Scientists have discovered a novel target for fighting cystic fibrosis (CF) which may compensate for the deficiency of a functioning ion channel in affected CF-related cells.
The lab of Kevin Foskett at the University of Pennsylvania School of Medicine explored the role of CFTR, the chloride ion channel mutated in CF patients, in fluid secretion by mucous gland cells.
They used a recently developed transgenic pig model, in which the CFTR gene has been knocked out.
The CFTR gene provides instructions for making a channel that transports negatively charged particles called chloride ions into and out of cells. The flow of chloride ions helps control the movement of water in tissues, which is necessary for the production of thin, freely flowing mucous.

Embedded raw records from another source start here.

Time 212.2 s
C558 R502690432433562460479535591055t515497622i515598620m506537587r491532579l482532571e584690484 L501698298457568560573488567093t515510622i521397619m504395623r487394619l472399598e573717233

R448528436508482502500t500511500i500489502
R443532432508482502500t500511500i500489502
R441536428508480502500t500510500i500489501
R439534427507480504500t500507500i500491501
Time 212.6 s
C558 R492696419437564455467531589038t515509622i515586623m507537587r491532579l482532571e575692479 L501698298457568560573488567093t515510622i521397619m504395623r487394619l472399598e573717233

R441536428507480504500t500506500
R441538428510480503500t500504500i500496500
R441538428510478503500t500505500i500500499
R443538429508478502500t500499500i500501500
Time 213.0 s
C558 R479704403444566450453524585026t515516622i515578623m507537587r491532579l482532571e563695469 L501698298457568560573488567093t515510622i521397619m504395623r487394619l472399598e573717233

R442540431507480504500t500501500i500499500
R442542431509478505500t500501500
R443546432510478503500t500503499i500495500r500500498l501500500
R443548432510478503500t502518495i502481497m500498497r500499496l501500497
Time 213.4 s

CF researchers had been held back because existing animal models did not fully mimic the problems seen in people with CF.
In people, faulty mucous glands may contribute to airway dehydration and the problems associated with CF.

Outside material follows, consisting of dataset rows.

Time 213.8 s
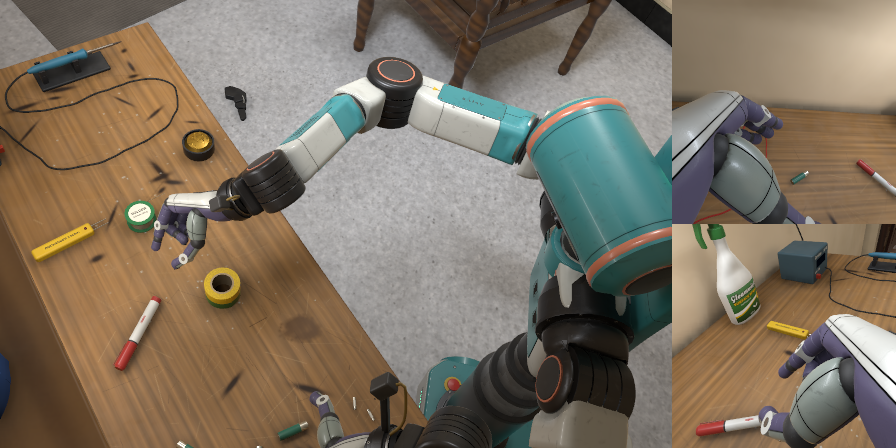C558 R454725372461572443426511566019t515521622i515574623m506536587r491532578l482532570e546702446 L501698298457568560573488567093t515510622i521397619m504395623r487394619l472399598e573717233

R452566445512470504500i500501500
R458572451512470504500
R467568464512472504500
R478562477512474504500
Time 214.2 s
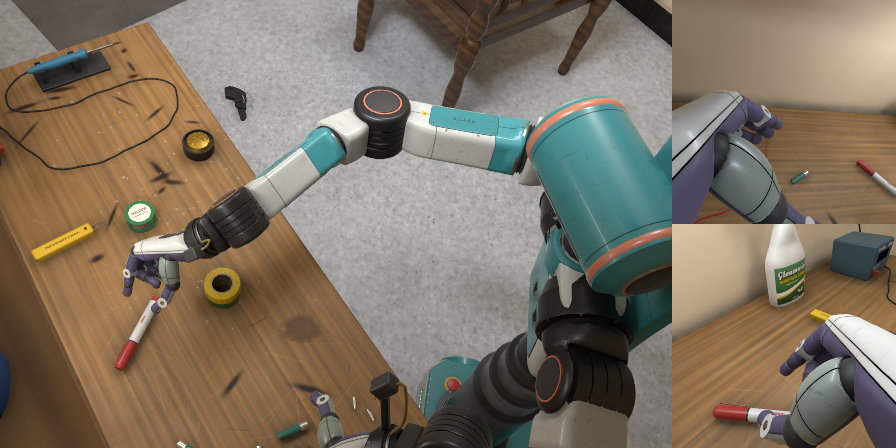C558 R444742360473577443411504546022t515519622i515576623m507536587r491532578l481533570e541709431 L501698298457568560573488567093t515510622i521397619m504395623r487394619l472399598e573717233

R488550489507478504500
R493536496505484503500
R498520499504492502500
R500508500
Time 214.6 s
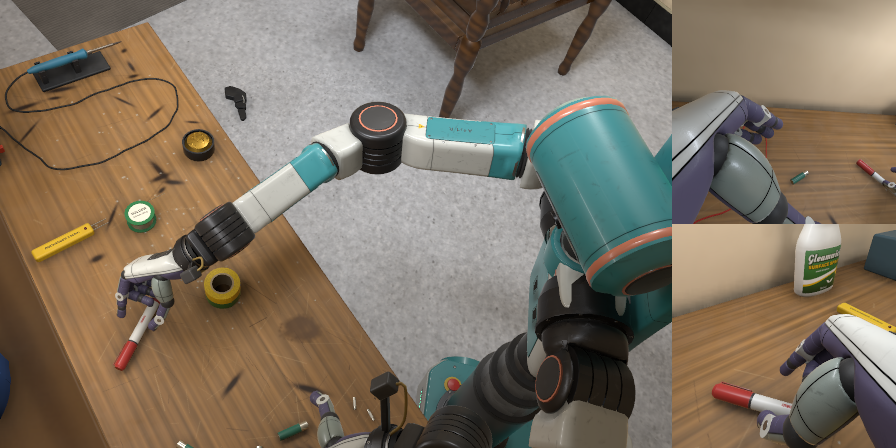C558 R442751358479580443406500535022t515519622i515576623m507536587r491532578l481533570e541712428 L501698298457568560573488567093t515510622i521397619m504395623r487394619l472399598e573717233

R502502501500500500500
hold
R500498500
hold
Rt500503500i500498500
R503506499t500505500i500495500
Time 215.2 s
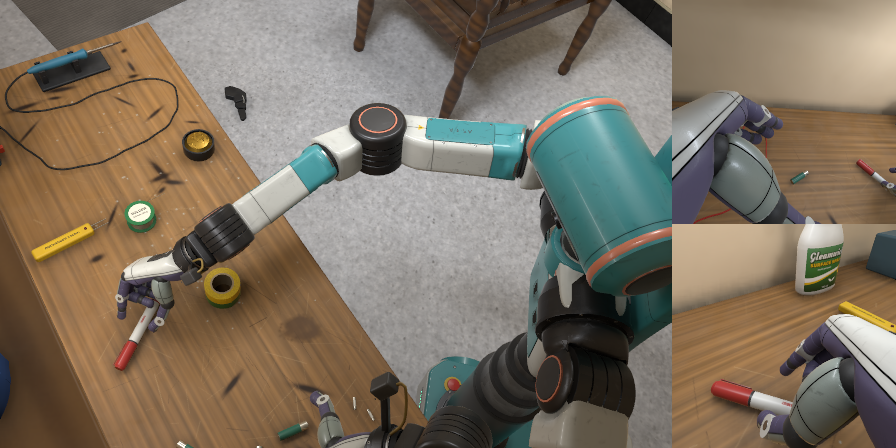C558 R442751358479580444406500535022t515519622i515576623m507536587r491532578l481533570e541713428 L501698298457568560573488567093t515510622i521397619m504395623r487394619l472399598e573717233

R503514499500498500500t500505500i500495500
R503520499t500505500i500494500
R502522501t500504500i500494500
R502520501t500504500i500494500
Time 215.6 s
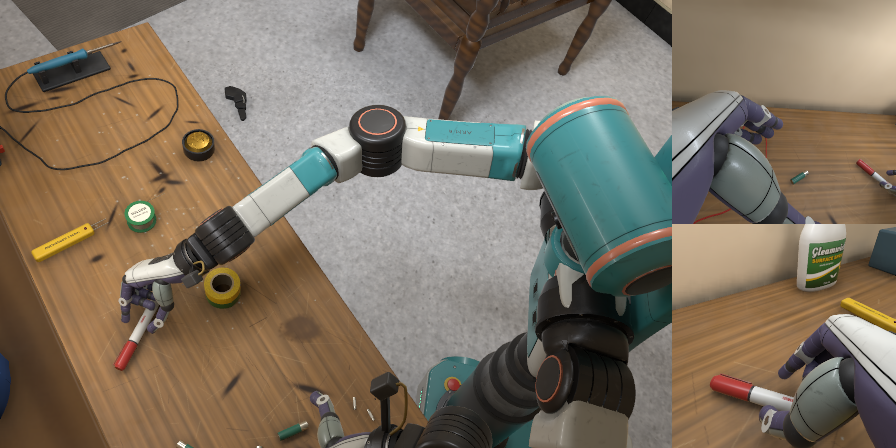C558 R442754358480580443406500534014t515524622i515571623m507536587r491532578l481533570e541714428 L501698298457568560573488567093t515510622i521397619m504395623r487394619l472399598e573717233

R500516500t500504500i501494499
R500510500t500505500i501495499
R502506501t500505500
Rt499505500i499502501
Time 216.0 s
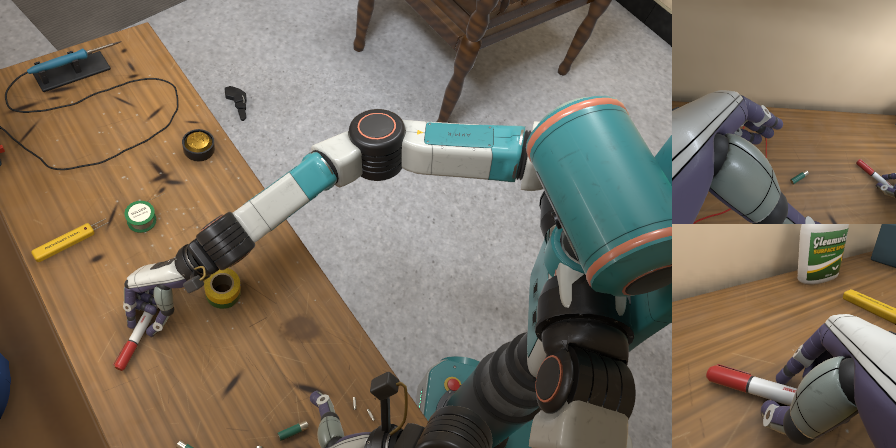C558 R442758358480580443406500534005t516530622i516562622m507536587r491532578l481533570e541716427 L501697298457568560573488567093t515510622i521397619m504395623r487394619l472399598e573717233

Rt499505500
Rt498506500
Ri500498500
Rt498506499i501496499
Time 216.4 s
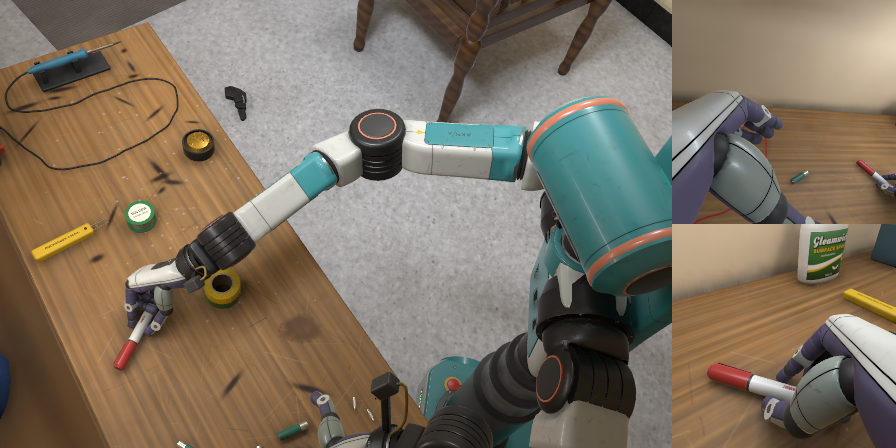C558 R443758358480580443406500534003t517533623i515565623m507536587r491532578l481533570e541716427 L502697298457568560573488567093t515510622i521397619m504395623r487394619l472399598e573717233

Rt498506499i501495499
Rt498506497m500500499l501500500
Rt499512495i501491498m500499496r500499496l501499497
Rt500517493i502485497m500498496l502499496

"We discovered, first, that the ion transport and signal transduction mechanisms in the pig cells appear to be precisely the same as those used in human cells, indicating that the pig is an excellent model for studies of human lung function and a valuable tool for elucidating pathology of lung disease in CF," noted Foskett.

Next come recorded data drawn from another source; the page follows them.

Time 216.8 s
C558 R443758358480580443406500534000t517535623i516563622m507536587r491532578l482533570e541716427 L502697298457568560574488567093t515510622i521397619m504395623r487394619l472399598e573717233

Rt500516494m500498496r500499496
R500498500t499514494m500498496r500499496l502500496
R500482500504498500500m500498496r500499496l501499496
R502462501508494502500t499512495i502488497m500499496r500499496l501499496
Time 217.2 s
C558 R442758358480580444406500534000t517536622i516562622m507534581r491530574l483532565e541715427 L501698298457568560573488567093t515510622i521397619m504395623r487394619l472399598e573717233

The team also discovered that fluid secretion by the mucous cells-in response to neurotransmitters-required CFTR. This secretion was absent in the pigs lacking CFTR.
However, the same cells that lacked the CFTR chloride ion channel, mimicking the condition in human CF, expressed another, different chloride ion channel that could be activated by elevating intracellular calcium by the same neurotransmitters.
The presence of both channels in the same mucous cells suggested that the calcium-activated chloride channel could be targeted therapeutically to compensate for lack of CFTR functioning channels in CF-harmed cells.
"This crosstalk between the signalling pathways that activate the two different chloride ion channels now gives us a completely new therapeutic strategy to think about," said Foskett.
Their findings appeared in the Journal of Clinical Investigation.